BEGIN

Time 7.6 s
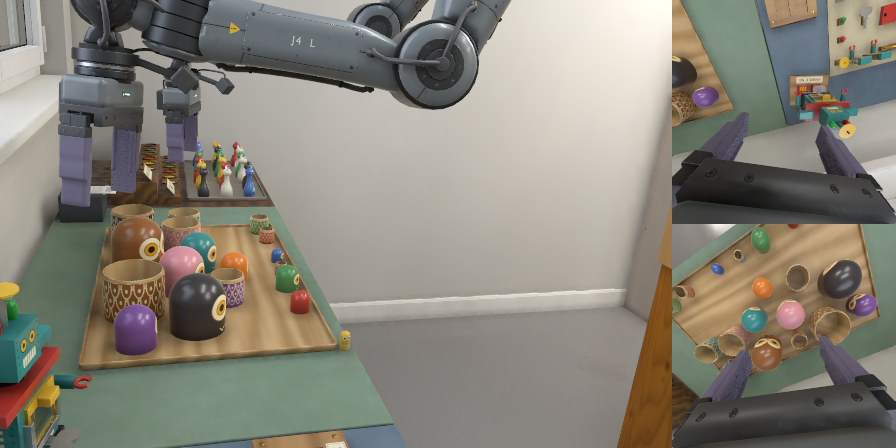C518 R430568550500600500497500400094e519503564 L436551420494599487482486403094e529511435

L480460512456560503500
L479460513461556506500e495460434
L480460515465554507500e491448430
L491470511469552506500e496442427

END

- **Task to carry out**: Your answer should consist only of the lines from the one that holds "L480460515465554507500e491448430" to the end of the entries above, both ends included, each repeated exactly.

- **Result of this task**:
L480460515465554507500e491448430
L491470511469552506500e496442427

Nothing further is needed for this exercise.